Ng TM, Lenstra TL, Duggan N, Jiang S, Ceto S, Holstege FC, Dai J, Boeke JD, Biggins S. 2013. Kinetochore function and chromosome segregation rely on critical residues in histones H3 and H4 in budding yeast. Genetics 2013; 195(3):795-807.

See also: Wu G, Broniscer A, McEachron TA, Lu C, Paugh BS, Becksfort J, Qu C, Ding L, Huether R, Parker M, Zhang J, Gajjar A, Dyer MA, Mullighan CG, Gilbertson RJ,Mardis ER, Wilson RK, Downing JR, Ellison DW, Zhang J, Baker SJ, St. Jude Children's Research Hospital–Washington University Pediatric Cancer Genome Project. 2012. Somatic histone H3 alterations in pediatric diffuse intrinsic pontine gliomas and non-brainstem glioblastomas. Nat Genet 44(3): 251-253.
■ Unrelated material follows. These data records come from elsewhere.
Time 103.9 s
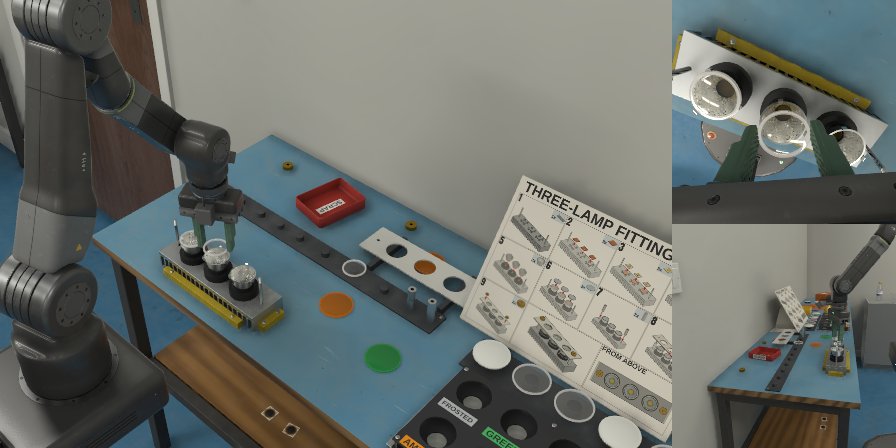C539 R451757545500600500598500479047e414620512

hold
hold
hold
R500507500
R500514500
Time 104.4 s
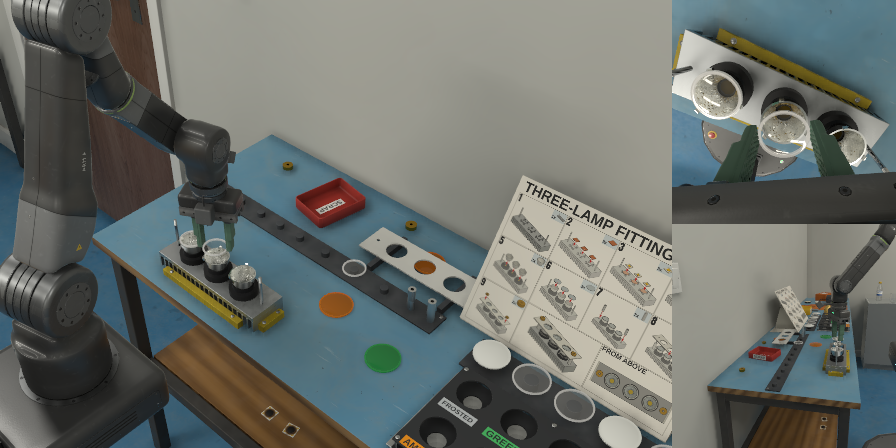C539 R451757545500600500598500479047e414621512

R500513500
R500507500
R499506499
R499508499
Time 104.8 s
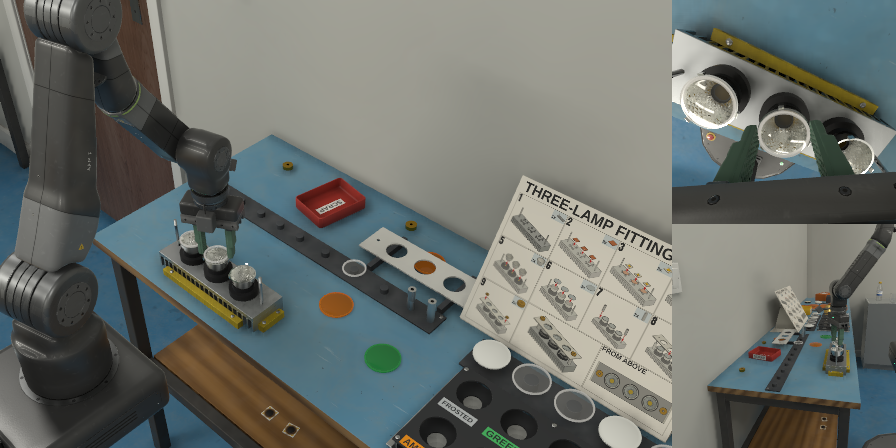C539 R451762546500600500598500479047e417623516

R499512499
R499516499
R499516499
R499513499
See also: Behjati S, Tarpey PS, Presneau N, Scheipl S, Pillay N, Van Loo P, Wedge DC, Cooke SL, Gundem G, Davies H, Nik-Zainal S, Martin S, McLaren S, Goodie V,Robinson B, Butler A, Teague JW, Halai D, Khatri B, Myklebost O, Baumhoer D, Jundt G, Hamoudi R, Tirabosco R, Amary MF, Futreal PA, Stratton MR, Campbell PJ, Flanagan AM. 2013. Distinct H3F3A and H3F3B driver mutations define chondroblastoma and giant cell tumor of bone. Nat Genet. 2013 Oct 27.